朵丽丝拍拍张污的脸颊,“好了,收敛一下你的愤怒,咱们还有正事要干。”
见张污仍气咻咻的,朵丽丝冲她挤挤眼睛,“等这事忙完,我们就可以收拾他了。”
张污当然知道这只是安慰,要不然人人都想着收拾阿历克斯,他哪里能活到现在。这人还是很有点本事的。
朵丽丝蜿蜒而上,走到阿历克斯身旁笑道:“嗨,还记得我吗?”
这个满脸横肉的胖子放下钞票,旋即笑道:“我当然记得!暴怒的荆棘——朵丽丝小姐。这边请,让我们到办公室喝上一杯!”
洛可可装潢的办公室里,巨大的水晶吊带几乎要垂到人的头顶,无处不在的棱光镜更是让张污脑仁发疼。张污简直怀疑阿历克斯是不是怕有人在办公室暗杀他,所以才布置的这么让人头晕目眩。
“喝点什么好呢”阿历克斯揉着眉心,“啊,加料奶怎么样?我这里有上好的人奶,是这个月刚进集中营的孕妇的奶呢!”
看着阿历克斯兴奋油腻的脸,张污几欲作呕。
这个人就是疯子,和《发条橙》里的阿历克斯一模一样!
朵丽丝淡然道:“客随主便。”
阿历克斯打了个响指,一个十二岁左右的男孩疾步上前,听候吩咐。
张污莫名觉得这人有些眼熟。她在这个世界里只见过一个十二三岁的男孩——而他刚刚已经死在了蜈蚣的毒液下。

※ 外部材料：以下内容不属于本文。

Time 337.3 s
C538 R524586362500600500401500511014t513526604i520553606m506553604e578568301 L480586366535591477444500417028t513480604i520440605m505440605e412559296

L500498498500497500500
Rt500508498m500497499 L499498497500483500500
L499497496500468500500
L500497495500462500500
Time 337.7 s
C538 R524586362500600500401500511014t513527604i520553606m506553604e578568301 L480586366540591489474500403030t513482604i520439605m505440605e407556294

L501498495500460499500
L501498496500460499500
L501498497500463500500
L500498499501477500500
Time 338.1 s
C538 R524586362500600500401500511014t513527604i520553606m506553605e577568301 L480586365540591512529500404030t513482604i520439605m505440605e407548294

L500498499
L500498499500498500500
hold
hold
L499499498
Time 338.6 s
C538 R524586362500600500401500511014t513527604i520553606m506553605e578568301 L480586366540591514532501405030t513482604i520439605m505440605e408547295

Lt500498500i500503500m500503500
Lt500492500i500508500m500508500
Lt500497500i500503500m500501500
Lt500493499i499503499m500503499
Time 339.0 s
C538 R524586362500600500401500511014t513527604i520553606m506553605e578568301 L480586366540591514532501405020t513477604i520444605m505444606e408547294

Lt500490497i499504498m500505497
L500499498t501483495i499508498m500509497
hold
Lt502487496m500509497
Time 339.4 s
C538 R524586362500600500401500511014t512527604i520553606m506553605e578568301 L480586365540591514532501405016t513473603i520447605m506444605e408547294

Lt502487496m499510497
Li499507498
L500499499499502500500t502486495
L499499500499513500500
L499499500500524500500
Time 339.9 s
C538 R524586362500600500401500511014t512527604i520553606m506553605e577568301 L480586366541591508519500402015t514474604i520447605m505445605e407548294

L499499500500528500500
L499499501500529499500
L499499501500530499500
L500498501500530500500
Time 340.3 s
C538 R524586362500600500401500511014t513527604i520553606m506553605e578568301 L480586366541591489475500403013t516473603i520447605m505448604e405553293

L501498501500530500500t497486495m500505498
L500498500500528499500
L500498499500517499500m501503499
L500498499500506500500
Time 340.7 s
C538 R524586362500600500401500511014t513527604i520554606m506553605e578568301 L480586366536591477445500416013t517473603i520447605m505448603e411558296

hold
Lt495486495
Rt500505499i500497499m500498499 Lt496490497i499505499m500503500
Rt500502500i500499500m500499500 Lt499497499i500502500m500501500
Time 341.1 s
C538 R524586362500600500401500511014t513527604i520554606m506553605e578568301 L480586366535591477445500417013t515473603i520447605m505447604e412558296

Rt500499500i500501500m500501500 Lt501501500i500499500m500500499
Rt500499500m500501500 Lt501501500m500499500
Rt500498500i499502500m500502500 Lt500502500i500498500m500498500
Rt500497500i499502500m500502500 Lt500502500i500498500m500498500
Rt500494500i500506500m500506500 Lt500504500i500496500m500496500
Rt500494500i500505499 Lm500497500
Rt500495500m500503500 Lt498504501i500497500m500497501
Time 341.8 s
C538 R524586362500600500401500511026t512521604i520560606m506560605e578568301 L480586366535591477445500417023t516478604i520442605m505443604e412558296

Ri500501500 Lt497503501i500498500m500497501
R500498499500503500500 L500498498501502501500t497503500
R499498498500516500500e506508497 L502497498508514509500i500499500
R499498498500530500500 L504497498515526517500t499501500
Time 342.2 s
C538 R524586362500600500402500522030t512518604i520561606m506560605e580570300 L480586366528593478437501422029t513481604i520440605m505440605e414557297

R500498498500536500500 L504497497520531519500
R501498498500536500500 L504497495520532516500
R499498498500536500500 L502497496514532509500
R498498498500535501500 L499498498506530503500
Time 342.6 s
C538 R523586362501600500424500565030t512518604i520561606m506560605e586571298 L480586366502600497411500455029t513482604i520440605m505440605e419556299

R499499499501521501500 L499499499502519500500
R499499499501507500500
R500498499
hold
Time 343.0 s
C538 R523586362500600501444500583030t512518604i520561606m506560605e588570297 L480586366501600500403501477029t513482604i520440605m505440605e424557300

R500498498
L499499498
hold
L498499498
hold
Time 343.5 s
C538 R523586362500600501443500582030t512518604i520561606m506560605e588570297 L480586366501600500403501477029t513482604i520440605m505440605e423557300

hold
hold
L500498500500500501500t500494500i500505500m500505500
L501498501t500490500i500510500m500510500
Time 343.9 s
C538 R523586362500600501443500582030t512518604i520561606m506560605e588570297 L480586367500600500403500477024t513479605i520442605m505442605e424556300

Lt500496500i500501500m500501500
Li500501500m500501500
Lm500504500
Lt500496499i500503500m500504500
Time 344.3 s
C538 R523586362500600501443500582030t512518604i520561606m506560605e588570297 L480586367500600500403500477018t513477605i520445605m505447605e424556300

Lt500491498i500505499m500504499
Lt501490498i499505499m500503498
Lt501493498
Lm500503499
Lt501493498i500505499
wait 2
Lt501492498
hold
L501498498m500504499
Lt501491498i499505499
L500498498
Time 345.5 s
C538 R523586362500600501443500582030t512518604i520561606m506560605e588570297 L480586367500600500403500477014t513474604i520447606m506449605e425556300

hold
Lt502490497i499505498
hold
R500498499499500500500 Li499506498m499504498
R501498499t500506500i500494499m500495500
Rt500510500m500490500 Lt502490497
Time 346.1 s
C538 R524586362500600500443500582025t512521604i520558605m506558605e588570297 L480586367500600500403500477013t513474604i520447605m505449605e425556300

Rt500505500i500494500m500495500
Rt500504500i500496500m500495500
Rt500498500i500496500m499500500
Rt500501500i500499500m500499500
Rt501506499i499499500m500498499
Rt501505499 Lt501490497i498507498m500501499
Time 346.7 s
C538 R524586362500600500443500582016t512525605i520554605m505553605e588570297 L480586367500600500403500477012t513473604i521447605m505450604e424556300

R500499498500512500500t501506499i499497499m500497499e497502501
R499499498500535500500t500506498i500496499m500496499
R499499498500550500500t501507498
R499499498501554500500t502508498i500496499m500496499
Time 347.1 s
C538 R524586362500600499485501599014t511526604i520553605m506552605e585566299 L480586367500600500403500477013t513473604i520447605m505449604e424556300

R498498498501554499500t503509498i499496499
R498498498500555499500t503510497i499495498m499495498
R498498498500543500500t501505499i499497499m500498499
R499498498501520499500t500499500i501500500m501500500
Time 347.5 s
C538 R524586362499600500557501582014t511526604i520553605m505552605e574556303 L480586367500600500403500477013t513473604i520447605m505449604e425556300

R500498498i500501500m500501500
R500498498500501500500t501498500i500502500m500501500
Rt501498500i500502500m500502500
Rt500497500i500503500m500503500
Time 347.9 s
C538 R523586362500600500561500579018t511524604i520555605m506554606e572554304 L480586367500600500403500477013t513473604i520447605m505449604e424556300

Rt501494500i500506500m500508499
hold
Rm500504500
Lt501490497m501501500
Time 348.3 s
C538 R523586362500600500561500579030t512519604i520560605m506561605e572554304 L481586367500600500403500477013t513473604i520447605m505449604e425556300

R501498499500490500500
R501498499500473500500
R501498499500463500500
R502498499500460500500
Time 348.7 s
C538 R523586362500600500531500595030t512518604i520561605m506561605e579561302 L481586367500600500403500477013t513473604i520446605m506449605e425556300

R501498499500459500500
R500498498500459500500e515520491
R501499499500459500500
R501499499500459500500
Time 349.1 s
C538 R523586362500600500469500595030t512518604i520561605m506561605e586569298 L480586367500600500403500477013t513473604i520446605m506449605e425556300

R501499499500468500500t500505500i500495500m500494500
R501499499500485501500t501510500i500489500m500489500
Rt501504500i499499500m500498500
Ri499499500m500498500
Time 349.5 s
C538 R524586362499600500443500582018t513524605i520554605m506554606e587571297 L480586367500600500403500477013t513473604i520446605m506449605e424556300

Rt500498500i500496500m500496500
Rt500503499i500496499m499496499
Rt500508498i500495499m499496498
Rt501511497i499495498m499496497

张污暗想自己多心,却发现阿历克斯脸上的肥肉一抖,对着男孩似乎有话要说,最终却只是平淡道:“三杯加料奶,我要招待客人。”
男孩应声退下,侍者服穿在他瘦弱的身上显得空荡荡的。
“好了,我们来谈吧。”阿历克斯搓着手道。
“我需要火药,最烈的那一种。”朵丽丝道。
阿历克斯眯着眼睛道:“我做生意从不问货物的用途,但是你让我觉得不安。”
朵丽丝寒声道:“城东有人去了老霍尔思那儿,想抢占酒馆的地盘儿,不给他们点教训,我实在忍不下这口气。”
阿历克斯摸着下巴,“然而我这里最好的火药前不见刚刚脱手。”
朵丽丝道:“如果我出三倍的价呢?”
阿历克斯笑道:“我们可是老朋友,为什么要在价格上纠结呢?这样吧,你帮我一桩事,我不但不收你火药的钱,还会送你枪支弹药。”
看来是个大忙。
“城南东冶,必须死。”阿历克斯声音蓦地沉了下去,满是
脂肪的脸覆上一层凶狠。
东冶那个从前最大赌场的东冶
“成交。” 朵丽丝淡然道。
阿历克斯满意地端起男孩托盘上的杯子,将奶水一饮而尽。